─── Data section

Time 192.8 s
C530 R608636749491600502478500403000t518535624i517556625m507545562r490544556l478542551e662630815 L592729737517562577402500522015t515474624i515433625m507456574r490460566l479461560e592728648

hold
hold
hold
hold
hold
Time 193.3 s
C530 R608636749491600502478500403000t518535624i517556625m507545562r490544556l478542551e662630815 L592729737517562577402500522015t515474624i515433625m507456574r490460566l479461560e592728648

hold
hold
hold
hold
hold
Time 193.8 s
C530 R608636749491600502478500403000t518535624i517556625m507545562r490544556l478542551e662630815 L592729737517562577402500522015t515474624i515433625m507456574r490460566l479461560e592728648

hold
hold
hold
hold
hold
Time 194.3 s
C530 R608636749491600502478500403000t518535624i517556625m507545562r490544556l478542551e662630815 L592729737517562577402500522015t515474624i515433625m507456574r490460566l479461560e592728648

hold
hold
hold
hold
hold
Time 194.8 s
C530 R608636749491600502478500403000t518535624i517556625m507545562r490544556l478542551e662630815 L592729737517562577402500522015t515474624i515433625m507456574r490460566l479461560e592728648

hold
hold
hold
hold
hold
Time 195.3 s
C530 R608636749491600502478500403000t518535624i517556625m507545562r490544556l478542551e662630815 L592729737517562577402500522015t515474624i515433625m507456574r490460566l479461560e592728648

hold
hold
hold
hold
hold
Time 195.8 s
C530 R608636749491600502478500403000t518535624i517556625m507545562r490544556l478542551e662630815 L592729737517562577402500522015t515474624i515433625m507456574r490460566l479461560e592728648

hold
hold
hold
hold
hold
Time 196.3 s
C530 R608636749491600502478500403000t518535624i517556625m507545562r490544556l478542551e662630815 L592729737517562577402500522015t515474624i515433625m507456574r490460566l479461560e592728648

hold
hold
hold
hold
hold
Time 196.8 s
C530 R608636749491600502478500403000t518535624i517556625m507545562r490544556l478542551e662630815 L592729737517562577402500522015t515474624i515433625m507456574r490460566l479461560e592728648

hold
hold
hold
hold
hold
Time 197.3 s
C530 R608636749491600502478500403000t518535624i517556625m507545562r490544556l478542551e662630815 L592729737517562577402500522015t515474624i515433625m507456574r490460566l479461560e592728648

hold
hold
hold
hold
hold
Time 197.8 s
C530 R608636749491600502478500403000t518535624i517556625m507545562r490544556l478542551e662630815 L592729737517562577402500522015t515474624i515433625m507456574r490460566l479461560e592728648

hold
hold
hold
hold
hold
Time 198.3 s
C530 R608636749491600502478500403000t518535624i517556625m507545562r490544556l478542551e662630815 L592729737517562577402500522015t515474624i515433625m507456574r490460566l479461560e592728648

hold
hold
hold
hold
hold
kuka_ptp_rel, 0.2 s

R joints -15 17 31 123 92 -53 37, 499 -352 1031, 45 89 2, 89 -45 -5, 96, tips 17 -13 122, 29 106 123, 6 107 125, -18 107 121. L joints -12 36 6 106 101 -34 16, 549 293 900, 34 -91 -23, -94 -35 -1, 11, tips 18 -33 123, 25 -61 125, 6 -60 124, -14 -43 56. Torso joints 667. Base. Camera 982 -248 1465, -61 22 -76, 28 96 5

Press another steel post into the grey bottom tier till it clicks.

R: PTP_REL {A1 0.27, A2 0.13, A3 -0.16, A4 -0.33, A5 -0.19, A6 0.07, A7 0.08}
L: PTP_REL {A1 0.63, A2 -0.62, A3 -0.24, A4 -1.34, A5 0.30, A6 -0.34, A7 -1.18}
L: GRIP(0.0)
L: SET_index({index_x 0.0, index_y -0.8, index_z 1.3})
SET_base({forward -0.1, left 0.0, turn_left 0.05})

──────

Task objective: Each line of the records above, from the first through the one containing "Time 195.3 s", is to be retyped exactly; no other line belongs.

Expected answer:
Time 192.8 s
C530 R608636749491600502478500403000t518535624i517556625m507545562r490544556l478542551e662630815 L592729737517562577402500522015t515474624i515433625m507456574r490460566l479461560e592728648

hold
hold
hold
hold
hold
Time 193.3 s
C530 R608636749491600502478500403000t518535624i517556625m507545562r490544556l478542551e662630815 L592729737517562577402500522015t515474624i515433625m507456574r490460566l479461560e592728648

hold
hold
hold
hold
hold
Time 193.8 s
C530 R608636749491600502478500403000t518535624i517556625m507545562r490544556l478542551e662630815 L592729737517562577402500522015t515474624i515433625m507456574r490460566l479461560e592728648

hold
hold
hold
hold
hold
Time 194.3 s
C530 R608636749491600502478500403000t518535624i517556625m507545562r490544556l478542551e662630815 L592729737517562577402500522015t515474624i515433625m507456574r490460566l479461560e592728648

hold
hold
hold
hold
hold
Time 194.8 s
C530 R608636749491600502478500403000t518535624i517556625m507545562r490544556l478542551e662630815 L592729737517562577402500522015t515474624i515433625m507456574r490460566l479461560e592728648

hold
hold
hold
hold
hold
Time 195.3 s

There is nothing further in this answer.